NBFI SECTOR
Compiled by Tamara Rebeira
CHARTING SECTOR STABILITY
Jayantha Rangamuwa delves into the shifts shaping Sri Lanka’s NBFI sector
Q: How do you assess the performance and direction of the non-banking financial institutions (NBFI) sector today, especially as it navigates consolidation and regulatory reforms?
A: The sector is at a strategic decisive point.
Despite the recent economic volatility and liquidity pressures, the NBFI sector has demonstrated remarkable resilience, supported by a more stable macro environment, improved collections, stronger liquidity buffers and a renewed focus on sustainable credit growth.
The direction is shifting towards quality over quantity. The Central Bank of Sri Lanka’s emphasis on consolidation, governance and capital adequacy is steering NBFIs towards a leaner, robust and transparent system.
Institutions that embrace digital transformation, prudent risk management and disciplined growth will emerge stronger while those that delay the inevitable will struggle to remain competitive.
Q: The Central Bank’s consolidation road map has placed strong emphasis on stability and governance. How should financial institutions prepare for the next phase of regulatory tightening?
A: The next phase will require proactive transformation rather than reactive compliance; and to this end, institutions must prepare in three core areas.
First, capital strengthening is essential – through retained earnings, efficient balance sheet structuring and diversified funding sources – to meet rising regulatory thresholds.
Second, governance and risk culture must evolve beyond checklists with deeper board oversight, stronger audit functions, independent risk committees and a more embedded culture of accountability.
And third, digital compliance and data accuracy will be critical, as regulators expect real-time tech driven reporting supported by upgraded core systems, improved data integrity and automated processes.

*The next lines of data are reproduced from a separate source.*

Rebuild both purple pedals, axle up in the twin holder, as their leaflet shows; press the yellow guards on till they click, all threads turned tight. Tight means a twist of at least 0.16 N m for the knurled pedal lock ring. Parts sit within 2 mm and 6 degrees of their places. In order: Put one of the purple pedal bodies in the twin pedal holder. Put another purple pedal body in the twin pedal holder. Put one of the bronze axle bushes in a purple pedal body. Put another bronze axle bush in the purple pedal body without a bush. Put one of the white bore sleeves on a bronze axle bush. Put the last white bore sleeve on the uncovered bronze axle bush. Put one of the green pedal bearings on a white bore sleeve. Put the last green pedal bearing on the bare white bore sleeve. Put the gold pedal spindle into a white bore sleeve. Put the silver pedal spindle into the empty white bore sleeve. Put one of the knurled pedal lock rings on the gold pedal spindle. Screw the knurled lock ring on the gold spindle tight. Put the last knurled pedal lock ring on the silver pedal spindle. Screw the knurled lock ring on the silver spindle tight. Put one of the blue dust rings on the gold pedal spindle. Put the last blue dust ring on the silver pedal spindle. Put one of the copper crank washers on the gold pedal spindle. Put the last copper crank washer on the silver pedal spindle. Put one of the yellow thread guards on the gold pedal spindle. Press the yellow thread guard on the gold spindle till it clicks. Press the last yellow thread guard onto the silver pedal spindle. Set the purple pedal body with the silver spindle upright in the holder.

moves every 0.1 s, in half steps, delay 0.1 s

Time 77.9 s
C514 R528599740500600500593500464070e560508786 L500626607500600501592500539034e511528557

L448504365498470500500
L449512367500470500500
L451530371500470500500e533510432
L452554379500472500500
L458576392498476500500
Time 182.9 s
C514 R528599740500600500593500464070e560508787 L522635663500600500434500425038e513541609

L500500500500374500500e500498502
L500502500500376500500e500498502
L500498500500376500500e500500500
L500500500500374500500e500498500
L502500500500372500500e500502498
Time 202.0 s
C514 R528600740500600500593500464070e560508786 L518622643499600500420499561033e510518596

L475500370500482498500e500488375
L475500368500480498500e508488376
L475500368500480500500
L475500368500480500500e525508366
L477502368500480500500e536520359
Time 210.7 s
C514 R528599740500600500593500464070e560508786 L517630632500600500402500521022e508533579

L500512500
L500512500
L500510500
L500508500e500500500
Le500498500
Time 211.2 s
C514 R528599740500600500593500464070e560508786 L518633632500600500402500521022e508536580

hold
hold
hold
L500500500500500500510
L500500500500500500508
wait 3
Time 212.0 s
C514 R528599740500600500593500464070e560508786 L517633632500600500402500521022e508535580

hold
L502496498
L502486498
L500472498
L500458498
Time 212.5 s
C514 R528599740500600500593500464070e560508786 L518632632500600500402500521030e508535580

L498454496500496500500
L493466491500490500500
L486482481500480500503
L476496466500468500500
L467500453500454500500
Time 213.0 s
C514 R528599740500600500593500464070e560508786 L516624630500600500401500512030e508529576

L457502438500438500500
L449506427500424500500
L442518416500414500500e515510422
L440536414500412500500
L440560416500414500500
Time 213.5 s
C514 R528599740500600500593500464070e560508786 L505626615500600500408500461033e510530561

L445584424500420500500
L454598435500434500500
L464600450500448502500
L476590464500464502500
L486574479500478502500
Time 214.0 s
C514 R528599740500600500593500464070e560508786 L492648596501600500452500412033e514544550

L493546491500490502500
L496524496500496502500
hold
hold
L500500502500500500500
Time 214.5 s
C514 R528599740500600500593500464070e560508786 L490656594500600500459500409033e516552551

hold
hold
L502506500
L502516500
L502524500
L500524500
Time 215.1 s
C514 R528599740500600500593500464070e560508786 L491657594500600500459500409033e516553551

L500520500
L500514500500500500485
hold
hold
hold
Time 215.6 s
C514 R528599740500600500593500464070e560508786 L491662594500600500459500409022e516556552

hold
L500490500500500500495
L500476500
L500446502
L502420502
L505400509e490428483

Institutions that align early with regulatory direction will transition smoothly and strengthen market confidence.
Q: What challenges and opportunities do you foresee for mid tier NBFIs as the sector moves towards mergers, capital strengthening and improved asset quality?
A: This phase is characterised by a survival of the fittest dynamic for mid tier players. Key challenges include the inability to raise mandated minimum capital independently, the high costs of non-performing loan (NPL) management, provisioning and technology upgrades, and the cultural and systemic integration risks of mergers.
However, successful amalgamations present strong opportunities: greater scale, improved access to capital and operational synergies. A combined entity gains a more diversified loan book, cheaper institutional funding and enhanced public confidence, positioning it for growth in a recovering credit market.
Institutions that combine capital discipline, digital agility and strong governance will be best placed to rise into the sector’s upper tier.
Q: How important are governance, compliance and risk management in building long-term resilience for financial institutions?
A: They are fundamental – recent years have underscored that financial resilience depends not merely on profitability but trust and discipline.
Governance provides direction and ensures ethical, sustainable decision making; compliance safeguards institutional integrity and regulatory confidence; and risk management balances growth with prudence, preventing asset deterioration and liquidity stress.
When these three pillars work together, an institution becomes resilient, predictable and sustainable – even in volatile macroeconomic conditions.
Q: With inflation stabilising and interest rates gradually easing, how is the current macroeconomic environment influencing borrower sentiment and credit demand?
A: We are already seeing a gradual revival in borrower confidence – lower interest rates are easing repayment burdens, improving affordability and strengthening the credit cycle.
Three clear trends are emerging: a stronger demand for SME and business expansion loans, in manufacturing, agriculture value chains and trading; improved asset quality as household cash flows stabilise; and a gradual increase in consumer credit demand especially in leasing, personal finance and housing related credit.
While sentiment is improving, borrowers remain cautious, and institutions must ensure that growth remains responsible, data driven and risk controlled.
Q: Are there specific asset segments or industries where you expect higher growth – or higher risk – over the next few years?
A: We expect higher growth in several key asset segments. MSME and working capital loans will expand as the economy recovers with a strong demand from tourism, export linked industries and minor agriculture – all core segments for NBFIs.
Leasing is also poised for growth, given that it represents around 41 percent of licensed finance companies’ assets, supported by pent up demand for vehicles and machinery, following easing import restrictions and broader economic stabilisation.
Green and sustainable finance will accelerate under the Sustainable Finance Roadmap 2.0, which targets US$ 1 billion in green MSME loans by 2028. This aligns with the national goal of achieving 70 percent renewable energy by 2030.
However, some segments carry higher risks. Pawning and gold backed lending continue to grow in volume, reflecting household stress and potential exposure to vulnerabilities from gold price volatility or recovery challenges.
Unsecured personal loans also remain sensitive with the risk of overextending consumer credit as demand picks up, requiring NBFIs to maintain strict underwriting standards. The evolving EV market will add both growth potential and risk, requiring careful monitoring as policies and consumer adoption patterns develop.
Prudent institutions will need to balance growth opportunities with strong risk assessment, sector level vigilance and responsible credit expansion.